TESTBERICHT
Piega Coax 10.2Piega Coax 10.2

Bei der Piega Coax 10.2 heisst die Devise: Kompakt, aber höchstwertig! So erschienen mir diese Lautsprecher zunächst genau richtig für meine Zwecke zu sein.

Seit längerer Zeit war ich auf der Suche nach einer höchst musikalischen, eierlegenden Wollmilchsau, und damit ist ein kompakter Lautsprecher gemeint, der sowohl als wohlklingender musikalischer Freudenspender aber auch als gnadenloser Analytiker für meine Hi-Resolution Rezensionen seine Dienste leisten könnte.

Nachdem avguide.ch bereits die Master One von Piega wie auch die TC 30X mit dem koaxialen Bändchen Mittel-Hochtöner getestet und für sehr gut befunden hatte, lag es nahe, sich für die kleinste Box der Coax-Serie zu interessieren.

Swiss Made

Das coaxiale Bändchen nimmt es nicht nur mit den Impulsen sehr genau, es ist auch bezüglich der räumlichen Darstellung von unterschiedlich grossen Klangkörpern ein absolutes Präzisionsgerät.Das coaxiale Bändchen nimmt es nicht nur mit den Impulsen sehr genau, es ist auch bezüglich der räumlichen Darstellung von unterschiedlich grossen Klangkörpern ein absolutes Präzisionsgerät.

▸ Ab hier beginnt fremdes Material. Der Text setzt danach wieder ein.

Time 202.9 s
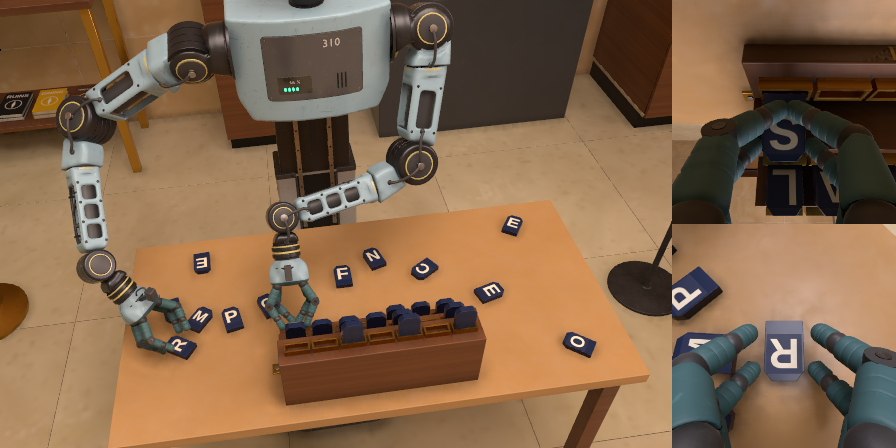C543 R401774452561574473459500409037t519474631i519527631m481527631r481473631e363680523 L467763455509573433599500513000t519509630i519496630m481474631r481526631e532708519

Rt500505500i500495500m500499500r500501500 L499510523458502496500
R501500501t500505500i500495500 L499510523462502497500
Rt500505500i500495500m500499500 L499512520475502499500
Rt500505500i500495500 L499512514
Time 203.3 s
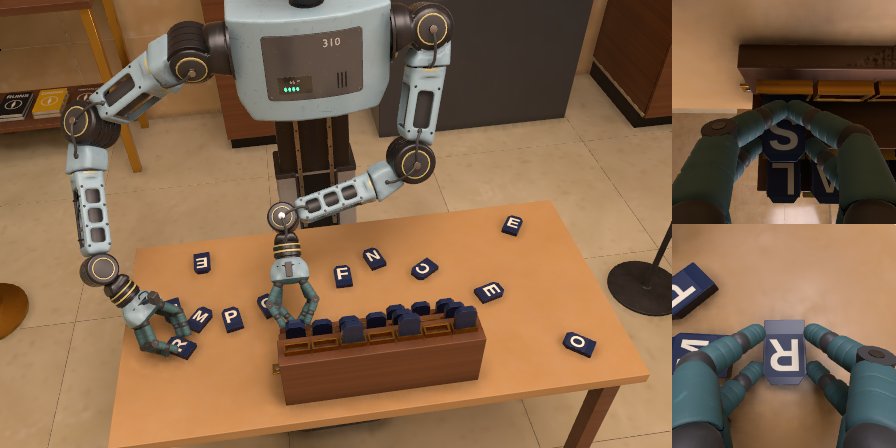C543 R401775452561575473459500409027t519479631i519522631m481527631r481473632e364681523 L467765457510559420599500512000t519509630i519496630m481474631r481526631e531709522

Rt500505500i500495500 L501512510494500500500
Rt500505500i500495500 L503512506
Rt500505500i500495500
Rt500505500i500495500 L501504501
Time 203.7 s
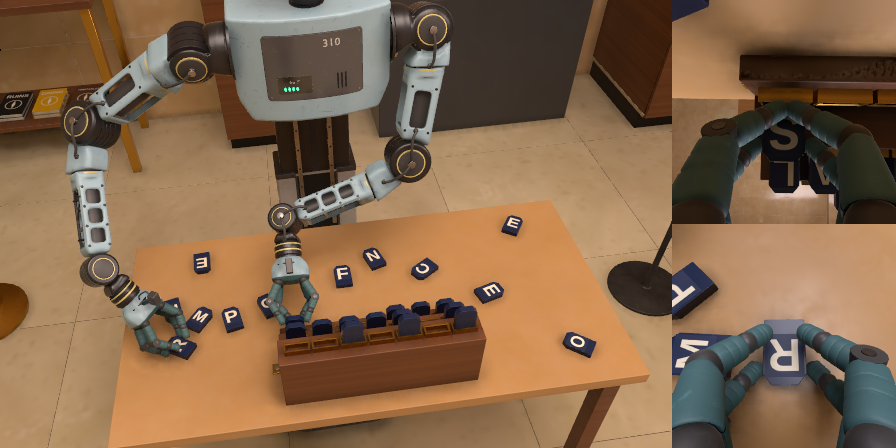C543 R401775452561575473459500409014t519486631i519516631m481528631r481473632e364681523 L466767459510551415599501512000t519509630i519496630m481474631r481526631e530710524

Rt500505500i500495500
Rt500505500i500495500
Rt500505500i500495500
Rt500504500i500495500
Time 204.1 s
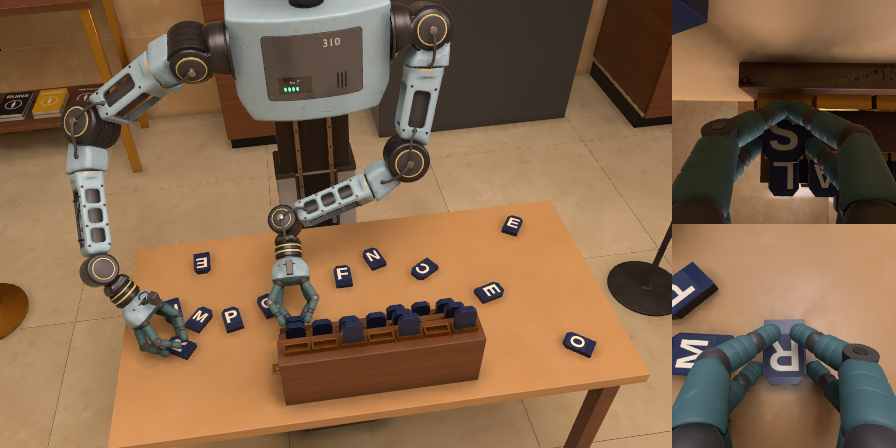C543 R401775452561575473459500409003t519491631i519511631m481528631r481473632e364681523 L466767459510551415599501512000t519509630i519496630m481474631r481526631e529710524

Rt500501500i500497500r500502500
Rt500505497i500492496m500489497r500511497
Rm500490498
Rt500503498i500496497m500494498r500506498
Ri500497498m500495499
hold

Mit einem Preis von Fr. 7900.- das Paar gehören die Piega Coax 10.2 zu den teureren, wenn nicht sogar zu den teuersten Regalboxen des heutigen Marktes, und man darf sich fragen, was man für soviel Geld erhält.

Natürlich werden nicht alle Einzelteile einer Piega Coax 10.2 in der Schweiz hergestellt. Die von Piega spezifizierten Bass-Chassis stammen von ScanSpeak, also Dänemark. Das Alu-Gehäuse wird nun in Österreich gefertigt, während die Teile wie Neodym-Magnete, Folien, Klebstoffe, die für die Bändchen benötigt werden, aus aller Welt stammen.

Was aber in der Schweiz, genauer in Horgen am Zürichsee gemacht wird, ist sehr aufwendig und übersteigt die für das Swiss Made Logo notwendigen einheimischen 50% Wertschöpfung bei weitem!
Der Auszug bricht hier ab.